ŞİKÂYET MASASI
Bir
cemiyet için, bir millet için adâlet, insanın damarında dolaşan kan gibidir.
Adâlet mekanizması sıhhatli çalışırsa, cemiyet hayatı da sıhhatli olur.
Dilerseniz Hazret-i Ömer (r.a.) devrinden bir misâlle mevzûmuzu
müşahhaslaştıralım.
Ashâb-ı kirâmın ileri gelenlerinden,
Resûlüllah (s.a.v.) Efendimiz'in iştirak ettiği hiçbir gazâdan geri kalmayan,
bazan da Medîne'de Efendimiz (s.a.v.)'e vekâlet eden Ensâr'dan Muhammed bin
Mesleme (r.a.), Hz. ömer (r.a.)'in hilâfeti esnasında onun 'Şikâyet Masası'
reisi idi. Memurlarla alâklı şikâyetler bu masaya gelirdi. O, gelen bu
şikâyetleri inceler, araştırırdı. Neticede şayet haksızlık yapan, adam kayıran,
rüşvet alan biri ortaya çıkarsa cezalandırılırdı.

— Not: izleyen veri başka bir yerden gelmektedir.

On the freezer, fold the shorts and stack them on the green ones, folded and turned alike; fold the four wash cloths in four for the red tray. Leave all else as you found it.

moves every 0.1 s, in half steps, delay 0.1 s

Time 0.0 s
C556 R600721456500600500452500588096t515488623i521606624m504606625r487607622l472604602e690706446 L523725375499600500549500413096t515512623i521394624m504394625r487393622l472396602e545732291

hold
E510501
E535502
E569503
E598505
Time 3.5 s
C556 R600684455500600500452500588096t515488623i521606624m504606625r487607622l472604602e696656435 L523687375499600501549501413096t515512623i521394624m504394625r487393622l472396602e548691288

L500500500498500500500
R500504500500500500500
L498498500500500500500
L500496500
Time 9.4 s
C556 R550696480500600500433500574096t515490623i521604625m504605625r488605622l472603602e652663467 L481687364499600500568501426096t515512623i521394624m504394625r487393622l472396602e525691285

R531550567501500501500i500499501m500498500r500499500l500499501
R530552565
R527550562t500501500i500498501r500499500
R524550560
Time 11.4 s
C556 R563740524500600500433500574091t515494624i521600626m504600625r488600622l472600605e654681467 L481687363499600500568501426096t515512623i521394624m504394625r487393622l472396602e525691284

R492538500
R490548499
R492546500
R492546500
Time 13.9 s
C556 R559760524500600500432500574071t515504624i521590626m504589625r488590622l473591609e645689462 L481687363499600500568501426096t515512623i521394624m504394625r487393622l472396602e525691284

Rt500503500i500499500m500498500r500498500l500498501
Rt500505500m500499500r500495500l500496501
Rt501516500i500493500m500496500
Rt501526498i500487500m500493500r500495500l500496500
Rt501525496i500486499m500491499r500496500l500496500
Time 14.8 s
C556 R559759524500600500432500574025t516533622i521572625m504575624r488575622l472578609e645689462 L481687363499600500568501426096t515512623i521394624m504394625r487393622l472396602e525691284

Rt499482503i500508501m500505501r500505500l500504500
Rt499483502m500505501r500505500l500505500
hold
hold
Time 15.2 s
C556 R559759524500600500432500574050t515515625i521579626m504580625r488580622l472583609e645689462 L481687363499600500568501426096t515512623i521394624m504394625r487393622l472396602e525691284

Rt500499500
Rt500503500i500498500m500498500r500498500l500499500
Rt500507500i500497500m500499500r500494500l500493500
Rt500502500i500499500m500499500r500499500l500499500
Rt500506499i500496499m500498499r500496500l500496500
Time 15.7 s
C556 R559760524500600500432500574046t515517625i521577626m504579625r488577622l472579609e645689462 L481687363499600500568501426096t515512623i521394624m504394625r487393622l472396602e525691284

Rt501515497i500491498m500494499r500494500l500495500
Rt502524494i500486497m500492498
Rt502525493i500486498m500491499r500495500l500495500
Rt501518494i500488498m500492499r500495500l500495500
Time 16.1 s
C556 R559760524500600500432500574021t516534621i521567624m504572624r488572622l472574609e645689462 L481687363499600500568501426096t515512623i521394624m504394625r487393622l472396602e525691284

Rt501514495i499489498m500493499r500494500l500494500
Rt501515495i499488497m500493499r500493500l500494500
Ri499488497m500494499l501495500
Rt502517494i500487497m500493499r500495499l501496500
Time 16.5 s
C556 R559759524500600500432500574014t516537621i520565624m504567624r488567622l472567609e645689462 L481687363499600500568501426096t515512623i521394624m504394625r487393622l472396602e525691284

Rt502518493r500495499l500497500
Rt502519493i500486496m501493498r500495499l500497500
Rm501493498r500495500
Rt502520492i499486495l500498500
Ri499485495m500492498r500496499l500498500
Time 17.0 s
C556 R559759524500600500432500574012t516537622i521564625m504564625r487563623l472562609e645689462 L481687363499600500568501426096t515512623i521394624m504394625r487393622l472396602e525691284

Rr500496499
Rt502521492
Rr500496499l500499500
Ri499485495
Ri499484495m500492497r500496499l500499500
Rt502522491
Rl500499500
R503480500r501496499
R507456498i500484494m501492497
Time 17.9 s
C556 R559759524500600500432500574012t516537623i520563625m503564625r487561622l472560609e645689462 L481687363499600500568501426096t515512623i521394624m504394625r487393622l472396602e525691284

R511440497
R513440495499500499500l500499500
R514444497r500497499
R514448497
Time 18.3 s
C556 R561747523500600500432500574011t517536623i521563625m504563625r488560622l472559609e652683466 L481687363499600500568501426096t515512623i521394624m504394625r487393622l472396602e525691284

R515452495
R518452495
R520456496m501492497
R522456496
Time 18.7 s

Bir defasında Medîne'de toplanan memurlara,
Hz. Ömer (r.a.) nasîhat ediyor ve onları, insanlara âdil davranmaları,
zulmetmemeleri hususunda îkaz ediyordu. İşte bu esnada halkın arasından,
sessiz-sâkin ve kimsesiz bir adam ortaya çıktı ve:
-Beni memurlarınızdan işte
şu adam, haksız yere dövdü. Halbuki suçladığı hususta benim bir kabahatimin
olmadığı da sonradan anlaşıldı, diyerek dâvâcı olduğunu söyledi.
Bunun
üzerine mes'ele araştırıldı... Adamın haklılığı anlaşıldı, memurun ona zulmen
kırbaç vurduğu meydana çıktı.
Hz. Ömer (r.a.)'in kararı kesindi:
-Seni
döven memura sen de, onun sana vurduğu kırbaç adedince vuracaksın! Amr bin Âs
(r.a.) itiraz etti:
-Yâ Ömer, bundan sonra memurlarınızı
insanların gözü önünde dövdürecek misiniz? Şayet böyle yaparsanız, bu tatbikat,
memurlarınızın itibarını düşürür, onları iş yapamaz hâle getirir.
Hz.
Ömer'in cevabı aynen şöyle oldu:
-Ben
zâlimi, şu veya bu bahânelerle koruyup da, mazlûmu mâruz kaldığı zulümle başbaşa
bırakmam. Kim zulmetmişse karşılığını görmeli ki, tekrarına cesaret edemesin.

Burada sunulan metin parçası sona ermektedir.